When I started poking at the larger game community outside of the insular crowd of Warcraft players, I thought that maybe some of the things I’d seen being an outspoken feminist would have gotten slightly better but then the last month happened and shattered that belief. What happens within WoW’s borders is nothing different than what happens when Anita Sarkeesian makes a new video. The only difference is that instead of finding lots of different female journalists, media critics or game developers to fixate on, WoW’s community often only has a scant few women who work for big fansites, post on the forums, or make fan works like YouTube videos. Instead of someone like Zoe Quinn being a target, I’ve seen people harassing Trade Chat on Twitter or post derogatory comments on Liz Harper’s editorials. I even caught a lot of flak when I brought up Ji Firepaw having sexist dialogue back in Mists of Pandaria. Big game companies have just as much responsibility to diversify their works as they do to make sure their fans feel safe discussing and criticising their company, especially when so many women (and other marginalized populations) put in so much time and work promoting their products and making them accessible to other players. I’d even say it’s a responsibility despite it potentially costing the loyalty of other segments of their audience.

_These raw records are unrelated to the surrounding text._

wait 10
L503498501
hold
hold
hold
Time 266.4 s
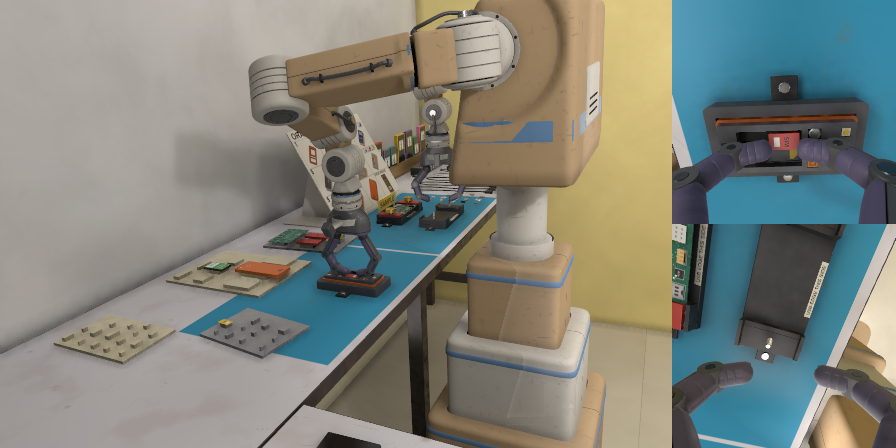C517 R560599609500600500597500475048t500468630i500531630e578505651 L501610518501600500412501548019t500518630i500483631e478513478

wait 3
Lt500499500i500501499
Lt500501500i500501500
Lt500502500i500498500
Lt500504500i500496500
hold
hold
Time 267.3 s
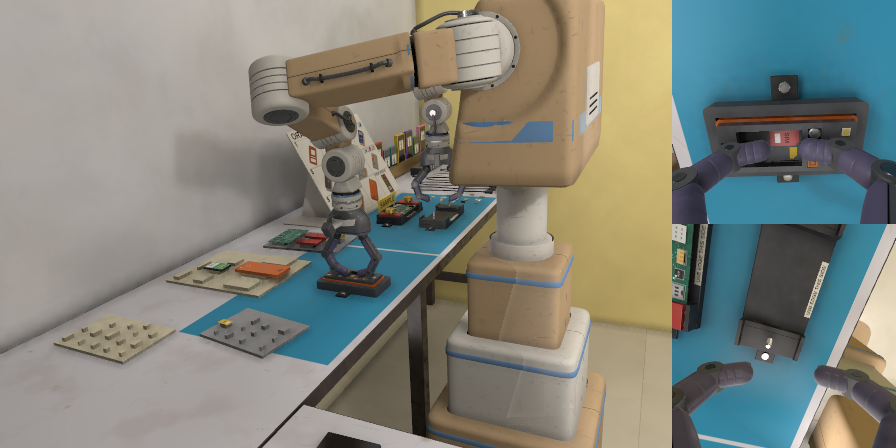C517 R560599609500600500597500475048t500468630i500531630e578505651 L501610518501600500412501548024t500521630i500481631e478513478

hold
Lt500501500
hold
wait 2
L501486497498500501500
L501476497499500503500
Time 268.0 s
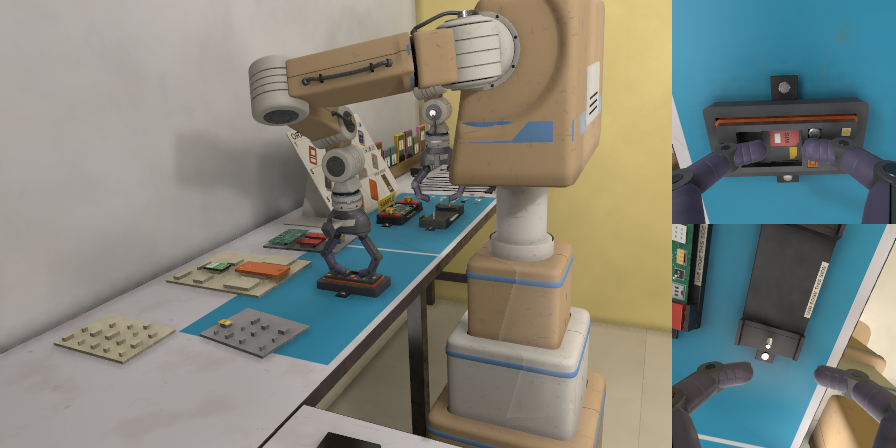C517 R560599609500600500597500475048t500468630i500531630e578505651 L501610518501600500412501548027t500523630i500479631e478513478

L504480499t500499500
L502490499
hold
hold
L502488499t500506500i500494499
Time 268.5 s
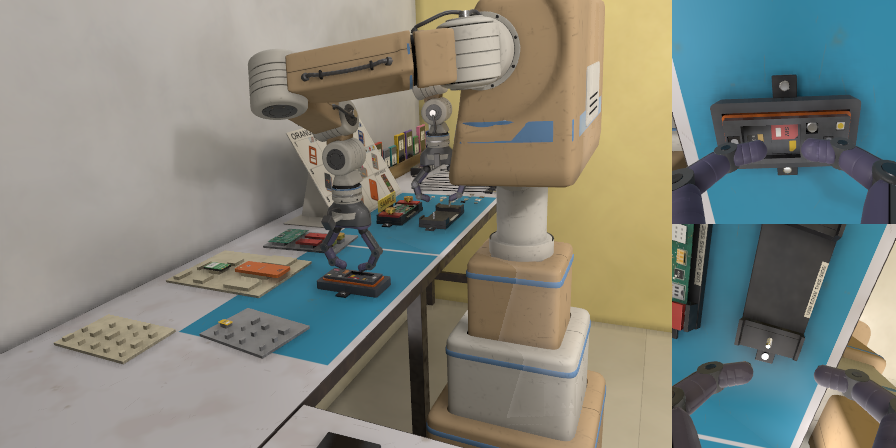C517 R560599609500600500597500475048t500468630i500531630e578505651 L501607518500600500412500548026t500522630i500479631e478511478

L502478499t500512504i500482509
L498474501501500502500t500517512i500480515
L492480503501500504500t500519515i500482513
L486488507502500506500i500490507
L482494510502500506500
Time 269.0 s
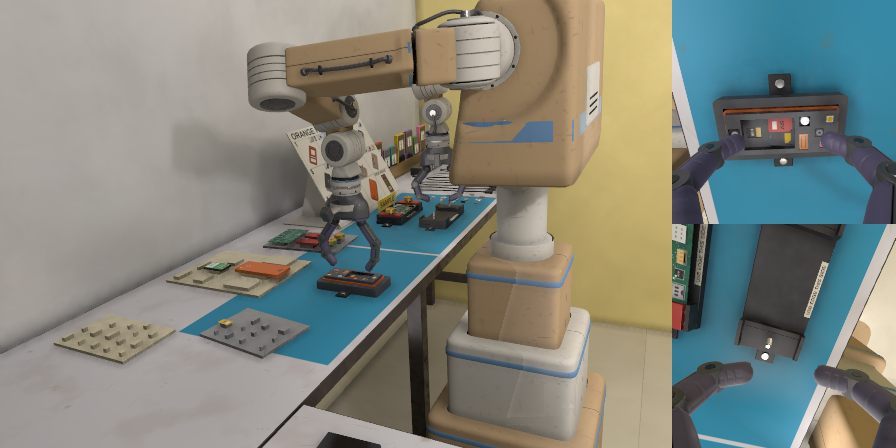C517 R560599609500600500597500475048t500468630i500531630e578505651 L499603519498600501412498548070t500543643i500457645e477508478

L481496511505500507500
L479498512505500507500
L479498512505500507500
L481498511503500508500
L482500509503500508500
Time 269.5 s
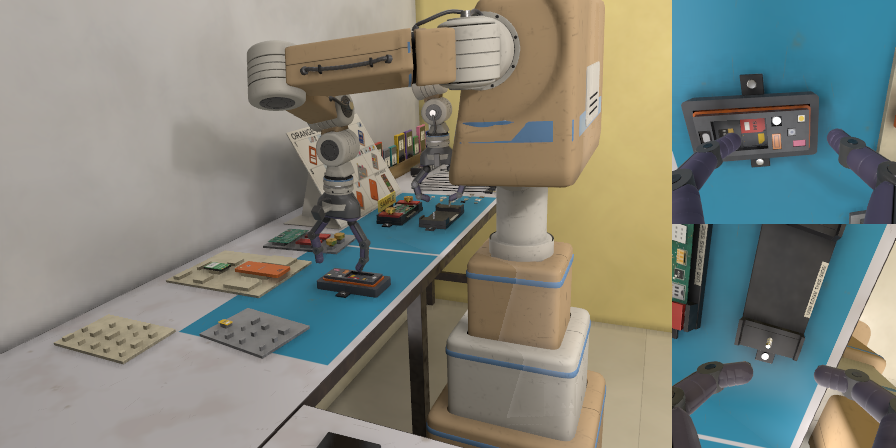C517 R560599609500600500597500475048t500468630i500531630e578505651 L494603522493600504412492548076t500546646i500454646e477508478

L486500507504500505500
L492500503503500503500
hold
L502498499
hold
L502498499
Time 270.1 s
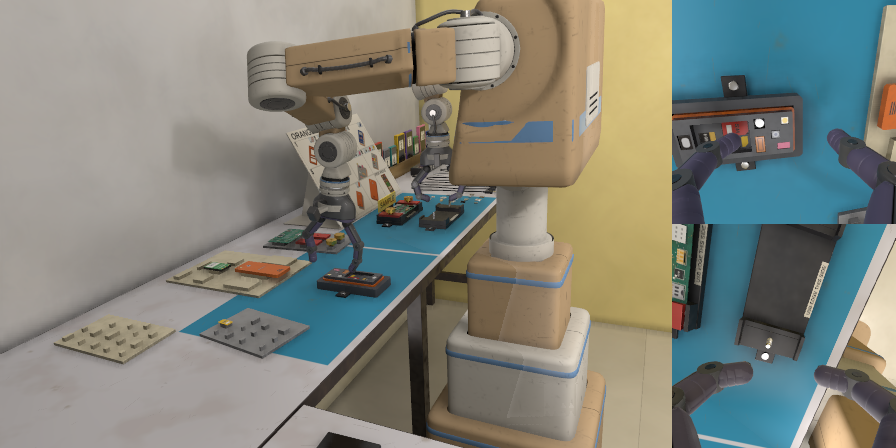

At the end of the day, fans of World of Warcraft are no different than someone who writes for Polygon or makes indie games if we’re all talking about women. Gaming has a sexism problem, whether it’s towards real women or fictional ones and the two are intimately connected, no matter what we think. And as much as I’ve seen progress, we still have a long way to go.

Really.

Fans Extend the Universe Farther than Warcraft Could Dream

I was going to post up a fluffy item creation post today but I got to thinking about other things because I spent a lot of my weekend on other WoW projects as well as hanging out with some fandom friends on Tumblr.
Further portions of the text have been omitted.